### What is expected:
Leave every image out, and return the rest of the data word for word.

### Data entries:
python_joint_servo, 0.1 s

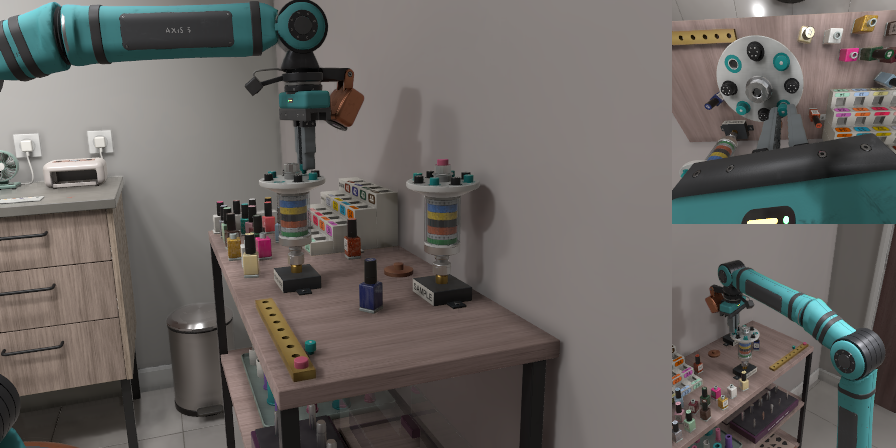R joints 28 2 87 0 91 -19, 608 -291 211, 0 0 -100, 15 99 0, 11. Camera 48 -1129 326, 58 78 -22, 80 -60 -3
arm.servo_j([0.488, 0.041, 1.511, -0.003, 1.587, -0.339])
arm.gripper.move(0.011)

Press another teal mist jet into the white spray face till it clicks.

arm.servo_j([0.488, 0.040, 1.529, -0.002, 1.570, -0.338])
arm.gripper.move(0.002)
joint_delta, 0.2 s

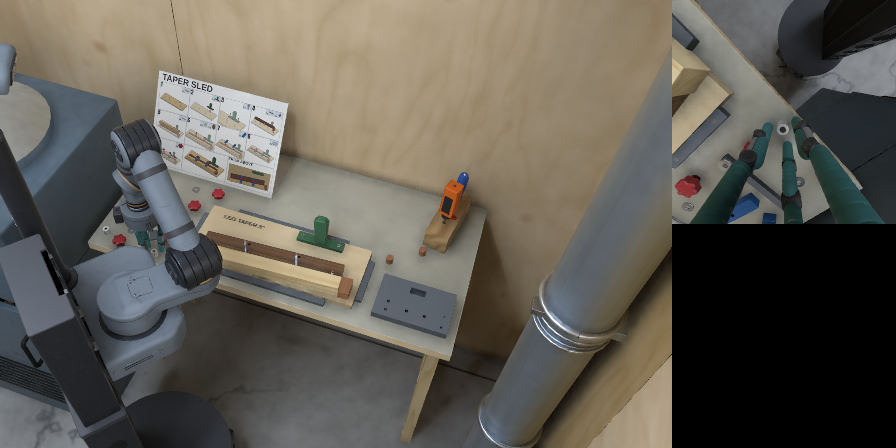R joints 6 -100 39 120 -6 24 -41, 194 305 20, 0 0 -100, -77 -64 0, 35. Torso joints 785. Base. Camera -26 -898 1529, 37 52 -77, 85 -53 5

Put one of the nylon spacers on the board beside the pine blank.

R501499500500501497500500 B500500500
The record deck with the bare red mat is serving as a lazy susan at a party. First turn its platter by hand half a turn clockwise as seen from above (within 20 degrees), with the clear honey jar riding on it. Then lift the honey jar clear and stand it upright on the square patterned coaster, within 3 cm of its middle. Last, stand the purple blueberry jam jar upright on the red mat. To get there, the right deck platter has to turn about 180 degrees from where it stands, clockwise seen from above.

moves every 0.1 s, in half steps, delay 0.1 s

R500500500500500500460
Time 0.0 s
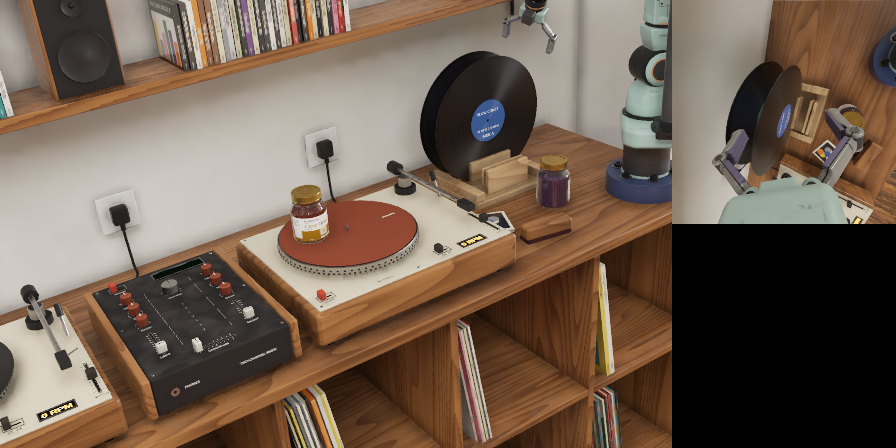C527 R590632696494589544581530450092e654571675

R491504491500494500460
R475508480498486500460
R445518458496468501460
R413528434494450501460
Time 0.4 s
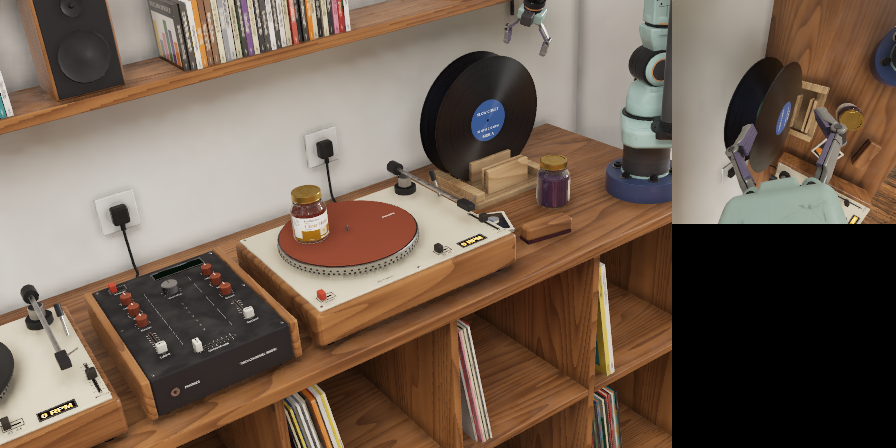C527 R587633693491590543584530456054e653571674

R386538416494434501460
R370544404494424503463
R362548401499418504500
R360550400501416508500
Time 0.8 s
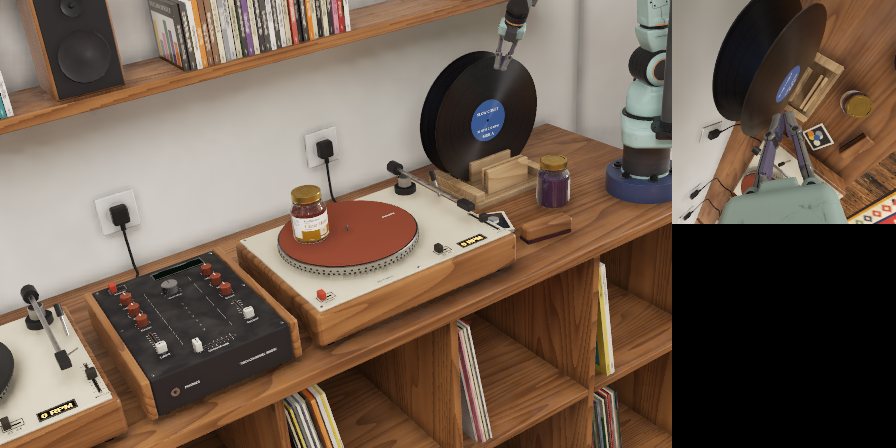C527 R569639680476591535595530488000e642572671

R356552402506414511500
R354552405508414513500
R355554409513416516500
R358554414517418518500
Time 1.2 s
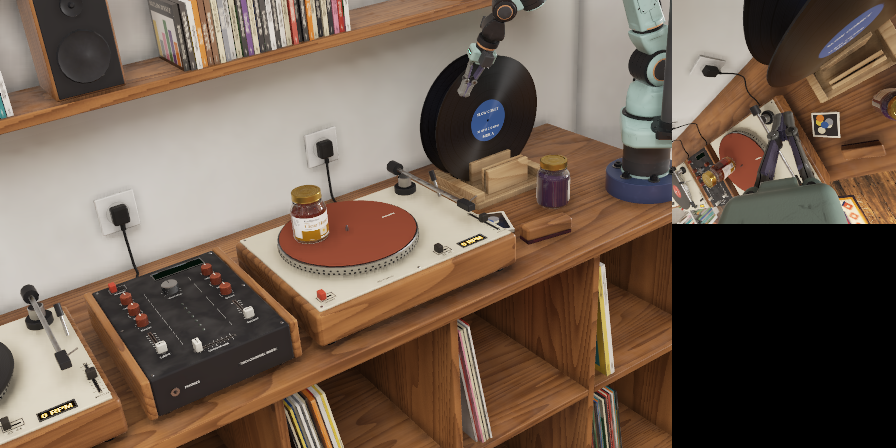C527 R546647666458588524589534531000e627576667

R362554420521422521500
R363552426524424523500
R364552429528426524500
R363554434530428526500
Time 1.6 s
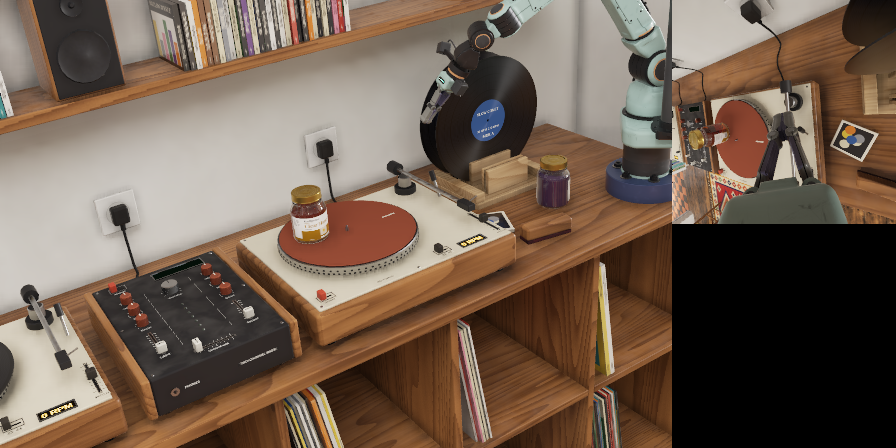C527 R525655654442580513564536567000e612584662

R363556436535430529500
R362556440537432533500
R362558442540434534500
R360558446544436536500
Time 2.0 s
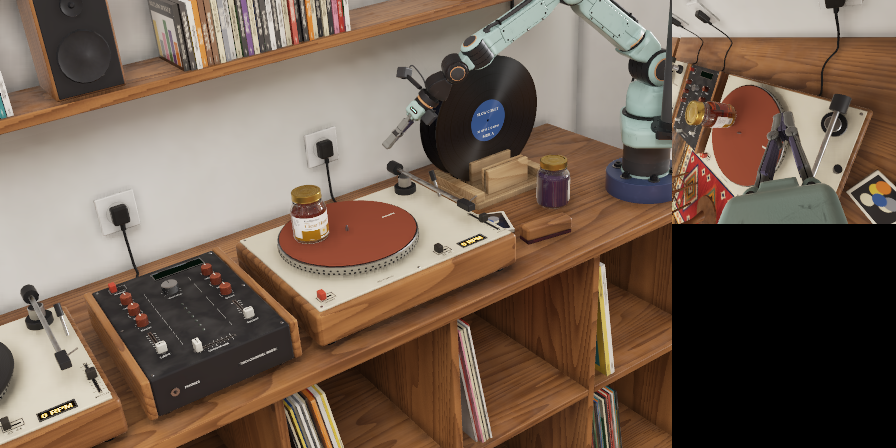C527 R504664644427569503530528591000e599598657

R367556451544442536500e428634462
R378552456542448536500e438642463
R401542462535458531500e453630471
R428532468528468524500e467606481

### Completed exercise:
python_joint_servo, 0.1 s

R joints 28 2 87 0 91 -19, 608 -291 211, 0 0 -100, 15 99 0, 11. Camera 48 -1129 326, 58 78 -22, 80 -60 -3
arm.servo_j([0.488, 0.041, 1.511, -0.003, 1.587, -0.339])
arm.gripper.move(0.011)

Press another teal mist jet into the white spray face till it clicks.

arm.servo_j([0.488, 0.040, 1.529, -0.002, 1.570, -0.338])
arm.gripper.move(0.002)
joint_delta, 0.2 s

R joints 6 -100 39 120 -6 24 -41, 194 305 20, 0 0 -100, -77 -64 0, 35. Torso joints 785. Base. Camera -26 -898 1529, 37 52 -77, 85 -53 5

Put one of the nylon spacers on the board beside the pine blank.

R501499500500501497500500 B500500500
The record deck with the bare red mat is serving as a lazy susan at a party. First turn its platter by hand half a turn clockwise as seen from above (within 20 degrees), with the clear honey jar riding on it. Then lift the honey jar clear and stand it upright on the square patterned coaster, within 3 cm of its middle. Last, stand the purple blueberry jam jar upright on the red mat. To get there, the right deck platter has to turn about 180 degrees from where it stands, clockwise seen from above.

moves every 0.1 s, in half steps, delay 0.1 s

R500500500500500500460
Time 0.0 s
C527 R590632696494589544581530450092e654571675

R491504491500494500460
R475508480498486500460
R445518458496468501460
R413528434494450501460
Time 0.4 s
C527 R587633693491590543584530456054e653571674

R386538416494434501460
R370544404494424503463
R362548401499418504500
R360550400501416508500
Time 0.8 s
C527 R569639680476591535595530488000e642572671

R356552402506414511500
R354552405508414513500
R355554409513416516500
R358554414517418518500
Time 1.2 s
C527 R546647666458588524589534531000e627576667

R362554420521422521500
R363552426524424523500
R364552429528426524500
R363554434530428526500
Time 1.6 s
C527 R525655654442580513564536567000e612584662

R363556436535430529500
R362556440537432533500
R362558442540434534500
R360558446544436536500
Time 2.0 s
C527 R504664644427569503530528591000e599598657

R367556451544442536500e428634462
R378552456542448536500e438642463
R401542462535458531500e453630471
R428532468528468524500e467606481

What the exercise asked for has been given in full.